Although Dortha said she wouldn't close the day care to the three families who don't depend on CCAP, she's not sure whether she'll continue to work with the families who can't afford to pay.

Williams said her toddler, Cameron, would miss out on being with the people he's known all of his life.

"I wouldn't know who to take my son to while I work," Williams said. "I need to work to pay my bills."

Dortha's not ready to give up yet.

In hopes of sending a message to legislators and to the governor about the importance of maintaining CCAP funding, the Rivers recently welcomed state Rep. Melinda Bush, D-Grayslake, to their home.

Through the arranged visit by the Service Employees International Union, Bush spent the morning getting to know the kids and even helped in the kitchen when it was time to prepare lunch: chicken nuggets, fries, mandarin oranges and milk.

After the activities, the two women had a chance to talk and on Dortha's kitchen table, Bush signed a pledge to fight for CCAP.

Adding that the cuts to the program would create more problems for Illinois families who already are struggling financially, Bush said lawmakers should look elsewhere to raise revenue.
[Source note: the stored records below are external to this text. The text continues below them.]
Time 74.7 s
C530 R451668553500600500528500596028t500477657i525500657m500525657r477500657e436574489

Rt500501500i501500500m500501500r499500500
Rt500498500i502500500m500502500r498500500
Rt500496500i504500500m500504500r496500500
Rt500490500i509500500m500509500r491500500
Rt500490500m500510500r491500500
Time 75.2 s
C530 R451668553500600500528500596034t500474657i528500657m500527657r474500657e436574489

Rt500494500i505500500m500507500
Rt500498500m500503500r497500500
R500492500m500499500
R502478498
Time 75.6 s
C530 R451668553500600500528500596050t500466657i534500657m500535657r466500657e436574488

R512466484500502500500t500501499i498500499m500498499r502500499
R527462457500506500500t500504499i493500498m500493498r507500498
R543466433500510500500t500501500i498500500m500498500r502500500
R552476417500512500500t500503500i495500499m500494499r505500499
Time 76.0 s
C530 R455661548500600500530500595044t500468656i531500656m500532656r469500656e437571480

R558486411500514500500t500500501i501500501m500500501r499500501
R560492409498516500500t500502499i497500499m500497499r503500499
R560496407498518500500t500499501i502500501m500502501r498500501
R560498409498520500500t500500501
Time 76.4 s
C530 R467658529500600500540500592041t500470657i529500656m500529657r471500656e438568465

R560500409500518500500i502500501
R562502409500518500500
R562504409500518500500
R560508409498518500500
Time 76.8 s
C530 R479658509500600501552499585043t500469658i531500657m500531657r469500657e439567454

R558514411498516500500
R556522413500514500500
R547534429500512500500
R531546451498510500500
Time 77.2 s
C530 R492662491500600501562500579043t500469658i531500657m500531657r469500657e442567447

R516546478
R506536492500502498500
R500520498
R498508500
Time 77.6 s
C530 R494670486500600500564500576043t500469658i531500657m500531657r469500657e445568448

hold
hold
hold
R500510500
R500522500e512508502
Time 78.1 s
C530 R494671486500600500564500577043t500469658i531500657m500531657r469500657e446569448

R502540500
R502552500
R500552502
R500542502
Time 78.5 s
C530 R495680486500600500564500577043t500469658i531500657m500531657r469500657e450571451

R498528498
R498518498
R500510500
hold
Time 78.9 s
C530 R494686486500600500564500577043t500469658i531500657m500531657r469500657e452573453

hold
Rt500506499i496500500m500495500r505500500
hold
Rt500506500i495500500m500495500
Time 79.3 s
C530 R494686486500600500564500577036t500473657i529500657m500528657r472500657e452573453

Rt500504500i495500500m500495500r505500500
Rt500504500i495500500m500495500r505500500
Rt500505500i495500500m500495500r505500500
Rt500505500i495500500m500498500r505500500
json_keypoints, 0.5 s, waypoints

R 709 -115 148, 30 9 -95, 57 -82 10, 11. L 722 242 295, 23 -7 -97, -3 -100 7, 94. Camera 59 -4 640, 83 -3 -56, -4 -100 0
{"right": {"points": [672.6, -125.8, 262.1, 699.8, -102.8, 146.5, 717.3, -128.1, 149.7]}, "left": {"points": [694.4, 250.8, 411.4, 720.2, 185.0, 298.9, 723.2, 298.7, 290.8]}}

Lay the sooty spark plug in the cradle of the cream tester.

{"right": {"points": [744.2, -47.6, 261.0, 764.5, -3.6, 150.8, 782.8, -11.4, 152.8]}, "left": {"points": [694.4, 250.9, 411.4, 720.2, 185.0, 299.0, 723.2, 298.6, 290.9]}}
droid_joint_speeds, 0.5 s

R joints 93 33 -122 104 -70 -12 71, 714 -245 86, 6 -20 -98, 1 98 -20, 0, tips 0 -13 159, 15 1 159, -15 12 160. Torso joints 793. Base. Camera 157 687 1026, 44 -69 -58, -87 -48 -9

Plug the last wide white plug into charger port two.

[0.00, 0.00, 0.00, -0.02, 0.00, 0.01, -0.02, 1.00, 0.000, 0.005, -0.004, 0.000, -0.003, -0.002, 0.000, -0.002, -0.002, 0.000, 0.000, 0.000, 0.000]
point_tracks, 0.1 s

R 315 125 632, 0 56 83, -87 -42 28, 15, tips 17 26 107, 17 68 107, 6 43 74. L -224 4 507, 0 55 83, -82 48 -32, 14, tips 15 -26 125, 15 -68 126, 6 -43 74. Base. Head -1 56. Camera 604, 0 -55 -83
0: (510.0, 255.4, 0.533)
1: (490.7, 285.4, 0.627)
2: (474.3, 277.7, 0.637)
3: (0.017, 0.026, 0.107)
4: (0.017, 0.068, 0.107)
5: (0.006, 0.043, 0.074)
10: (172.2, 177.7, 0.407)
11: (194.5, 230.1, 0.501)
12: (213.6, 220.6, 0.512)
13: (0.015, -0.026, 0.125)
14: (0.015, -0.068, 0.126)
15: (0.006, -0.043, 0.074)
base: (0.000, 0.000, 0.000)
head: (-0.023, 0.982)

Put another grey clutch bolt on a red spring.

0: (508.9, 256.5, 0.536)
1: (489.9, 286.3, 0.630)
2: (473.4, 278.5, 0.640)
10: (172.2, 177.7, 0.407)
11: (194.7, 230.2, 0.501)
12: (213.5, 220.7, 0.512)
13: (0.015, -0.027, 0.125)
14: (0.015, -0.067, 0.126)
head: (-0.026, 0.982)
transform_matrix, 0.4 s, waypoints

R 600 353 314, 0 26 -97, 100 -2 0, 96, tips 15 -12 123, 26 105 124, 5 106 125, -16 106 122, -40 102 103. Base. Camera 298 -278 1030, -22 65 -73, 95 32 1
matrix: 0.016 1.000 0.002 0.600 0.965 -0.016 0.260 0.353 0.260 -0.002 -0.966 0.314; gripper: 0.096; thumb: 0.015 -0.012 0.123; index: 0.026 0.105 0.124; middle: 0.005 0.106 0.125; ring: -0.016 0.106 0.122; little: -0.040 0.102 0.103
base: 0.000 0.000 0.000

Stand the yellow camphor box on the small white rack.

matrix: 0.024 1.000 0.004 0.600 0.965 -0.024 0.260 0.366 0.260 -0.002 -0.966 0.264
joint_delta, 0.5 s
Bush suggested lawmakers look to increase taxes on businesses, rather than cut funding to programs that help children.

"I have advocated in the Senate repeatedly for full funding to the Child Care Assistance Program as we've been in budget negotiations. I am joining my colleagues in doing what can be done at this point: Combining our voices in favor of programs like CCAP and sending legislation to the governor that keeps that funding intact."

Dortha said that, for now, she's taking it one day at a time.

The children in her day care will still play in her home and she and Estern will continue to look on the bright side and be hopeful.

"I'm concerned, but I'm not gonna let this get to me," Dortha said. "My trust is in God."